Le célèbre mathématicien Pierre Cartier nous a quittés le 17 août à l’âge de 92 ans à Marcoussis (Essonne). Bien qu’il n’ait reçu ni la médaille Fields ni le prix Abel, deux des plus prestigieux honneurs en mathématiques, et qu’il ait décliné son élection à l’Académie des sciences, son impact sur le domaine des mathématiques est indéniable.
De 1955 à 1983, Cartier était l’un des membres clés du groupe Bourbaki, une assemblée de mathématiciens semi-clandestine fondée en 1934 pour revitaliser et unifier la discipline. Frédéric Patras, directeur de recherche au CNRS à l’université Côte d’Azur, et l’un de ses anciens étudiants, estime que cette période était le sommet de l’existence de Bourbaki, en mettant en avant le fait que les livres publiés pendant cette époque restent extrêmement pertinents. Il assure que Cartier était le visage du groupe Bourbaki, y ayant consacré près d’un tiers de son temps, rédigeant ou révisant près de 200 pages chaque année.

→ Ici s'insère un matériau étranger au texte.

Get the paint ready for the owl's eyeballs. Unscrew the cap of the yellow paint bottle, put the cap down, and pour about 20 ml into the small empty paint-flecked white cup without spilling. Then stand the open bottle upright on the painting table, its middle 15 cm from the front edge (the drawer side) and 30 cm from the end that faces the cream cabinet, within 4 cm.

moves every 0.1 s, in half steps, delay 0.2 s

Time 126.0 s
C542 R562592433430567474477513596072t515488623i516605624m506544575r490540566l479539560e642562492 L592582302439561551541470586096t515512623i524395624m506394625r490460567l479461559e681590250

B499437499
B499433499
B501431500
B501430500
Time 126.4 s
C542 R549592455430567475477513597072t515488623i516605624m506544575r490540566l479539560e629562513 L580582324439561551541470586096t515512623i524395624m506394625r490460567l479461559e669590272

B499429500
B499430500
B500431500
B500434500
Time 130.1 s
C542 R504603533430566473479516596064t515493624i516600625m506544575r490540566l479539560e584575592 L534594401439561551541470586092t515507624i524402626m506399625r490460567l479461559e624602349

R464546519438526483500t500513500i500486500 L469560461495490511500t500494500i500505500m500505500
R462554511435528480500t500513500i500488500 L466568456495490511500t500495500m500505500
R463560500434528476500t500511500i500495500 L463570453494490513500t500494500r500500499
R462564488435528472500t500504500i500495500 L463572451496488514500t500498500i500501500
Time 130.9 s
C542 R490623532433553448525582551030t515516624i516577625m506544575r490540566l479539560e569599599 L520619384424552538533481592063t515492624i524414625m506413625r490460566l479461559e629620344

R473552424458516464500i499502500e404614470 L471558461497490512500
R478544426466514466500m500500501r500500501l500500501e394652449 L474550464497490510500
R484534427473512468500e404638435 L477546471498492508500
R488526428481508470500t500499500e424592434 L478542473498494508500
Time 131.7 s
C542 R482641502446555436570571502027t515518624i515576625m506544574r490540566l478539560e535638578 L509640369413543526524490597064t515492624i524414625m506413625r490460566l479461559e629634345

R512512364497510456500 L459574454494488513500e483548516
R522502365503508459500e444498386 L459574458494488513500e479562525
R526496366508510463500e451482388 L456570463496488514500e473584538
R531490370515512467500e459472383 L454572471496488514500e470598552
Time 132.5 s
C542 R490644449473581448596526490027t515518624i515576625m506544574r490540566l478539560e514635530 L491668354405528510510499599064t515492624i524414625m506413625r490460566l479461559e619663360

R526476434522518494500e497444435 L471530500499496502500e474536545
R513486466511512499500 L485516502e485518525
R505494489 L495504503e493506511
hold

Possédant une mémoire remarquable, Cartier avait la conviction d’être le seul à voir l’ensemble des nombreux livres publiés par le groupe. Sa dévotion était telle qu’il avait même proposé la dissolution du groupe, cinquante ans après sa création, arguant qu’une limite d’âge devrait être appliquée à l’ensemble du groupe, et pas juste à ses membres. Le groupe a survécu à son départ et continue de publier, mais avec un impact moins fort qu’à son époque de gloire.
Cartier a dit un jour : « Ma méthode, c’est mon caractère ».
Pierre Cartier a également établi le « record » pour le nombre d’expositions présentées lors du « séminaire Bourbaki », où il faisait le résumé des avancées de divers domaines des maths pour les experts. Entre 1953 et 2012, 40 de ces expositions sont enregistrées dans les archives. Ce chiffre reflète l’éducation exceptionnelle du mathématicien, ce qui est aussi la clé de sa force. Son parcours professionnel commence en géométrie algébrique, la technique de connexion des formes géométriques à des fonctions qui les représentent, et continue en théorie des groupes, un concept essentiel pour décrire les structures sous-jacentes à diverses abstractions. Des concepts qui portent son nom, comme les diviseurs ou les opérations de Cartier, sont toujours utilisés dans ces domaines.
Il s’est aussi intéressé aux probabilités, à la théorie des nombres, et même aux premières simulations informatiques dans les années 1980. « Mon approche est le reflet de mon caractère : (…) je suis un être curieux et je m’intéresse à tout. (…) J’ai toujours eu plusieurs problèmes en tête en même temps (…) du coup, je leur réfléchis constamment et si je rencontre un obstacle, je mets de côté et je reviens plus tard. Les meilleures réalisations que j’ai faites sont des analogies entre des sujets assez différents », confiait-il à Javier Fresan lors d’une interview en 2009 pour l’Institut des hautes études scientifiques (IHES).